A new Walgreens (NYSE: WAG)(NASDAQ: WAG) study has found that patients starting high cholesterol (statin) medication for the first time who participated in enhanced face-to-face counseling sessions with a community pharmacist demonstrated better medication adherence than those that did not participate in the sessions. Non-adherence is an especially important issue for high cholesterol patients, as it places them at a greater risk of complications from heart disease. The study, titled The impact of pharmacist face-to-face counseling to improve medication adherence among patients initiating statin therapy, was published in April in the online journal, Patient Preference and Adherence.
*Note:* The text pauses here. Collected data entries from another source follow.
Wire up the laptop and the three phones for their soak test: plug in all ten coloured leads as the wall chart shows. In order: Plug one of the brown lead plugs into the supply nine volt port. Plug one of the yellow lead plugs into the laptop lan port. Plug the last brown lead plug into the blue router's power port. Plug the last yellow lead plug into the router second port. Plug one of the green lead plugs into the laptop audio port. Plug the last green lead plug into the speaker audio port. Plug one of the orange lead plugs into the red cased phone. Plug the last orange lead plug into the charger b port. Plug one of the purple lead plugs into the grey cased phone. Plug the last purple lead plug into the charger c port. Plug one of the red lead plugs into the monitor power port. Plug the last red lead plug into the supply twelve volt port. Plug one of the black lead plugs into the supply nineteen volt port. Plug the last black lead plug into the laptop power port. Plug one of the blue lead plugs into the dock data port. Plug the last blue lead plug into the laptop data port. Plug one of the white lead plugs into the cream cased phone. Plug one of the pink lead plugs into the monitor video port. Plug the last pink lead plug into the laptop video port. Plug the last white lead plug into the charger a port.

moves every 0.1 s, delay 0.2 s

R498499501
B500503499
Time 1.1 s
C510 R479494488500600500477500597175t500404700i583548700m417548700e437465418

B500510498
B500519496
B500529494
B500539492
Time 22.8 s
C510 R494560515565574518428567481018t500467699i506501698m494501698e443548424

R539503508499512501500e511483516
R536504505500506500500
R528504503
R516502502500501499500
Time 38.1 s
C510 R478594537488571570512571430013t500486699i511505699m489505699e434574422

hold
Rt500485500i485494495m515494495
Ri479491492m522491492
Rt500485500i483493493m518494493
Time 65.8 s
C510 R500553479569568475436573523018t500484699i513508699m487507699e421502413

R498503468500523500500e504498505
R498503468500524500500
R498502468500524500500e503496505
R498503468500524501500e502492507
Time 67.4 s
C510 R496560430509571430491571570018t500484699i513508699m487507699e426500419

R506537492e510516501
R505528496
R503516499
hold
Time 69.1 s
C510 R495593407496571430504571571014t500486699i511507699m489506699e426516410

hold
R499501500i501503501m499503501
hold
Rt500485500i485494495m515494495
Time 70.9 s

“This study demonstrates the power of face-to-face pharmacist interactions,” said Jeff Kang, MD, Walgreens senior vice president of health and wellness services and solutions. “Just two sessions focused on barriers to adherence for patients taking a new medicine for high cholesterol helped them establish a routine for adhering to their treatment. As a result, these patients potentially improved their long-term health outcomes. At Walgreens, our goal is to help our patients stay well while reducing overall health care costs and programs that address the significant issue of prescription medication non-adherence are a crucial element of this.”

To conduct the study, a group of more than 2,000 patients new to statin therapy were followed for 12 months. After inclusion and exclusion criteria were applied, the intervention group consisted of 586 patients, and the comparison group comprised 516 patients. Pharmacists trained in brief motivational interviewing conducted counseling sessions that addressed barriers to adherence for statin patients, such as perceptions of the value of the therapy, fear of side effects and simple forgetfulness or establishing a routine to take medication.

Outcomes were measured using three metrics evaluating adherence: continuous medication possession ratio (MPR), categorical MPR and medication persistency.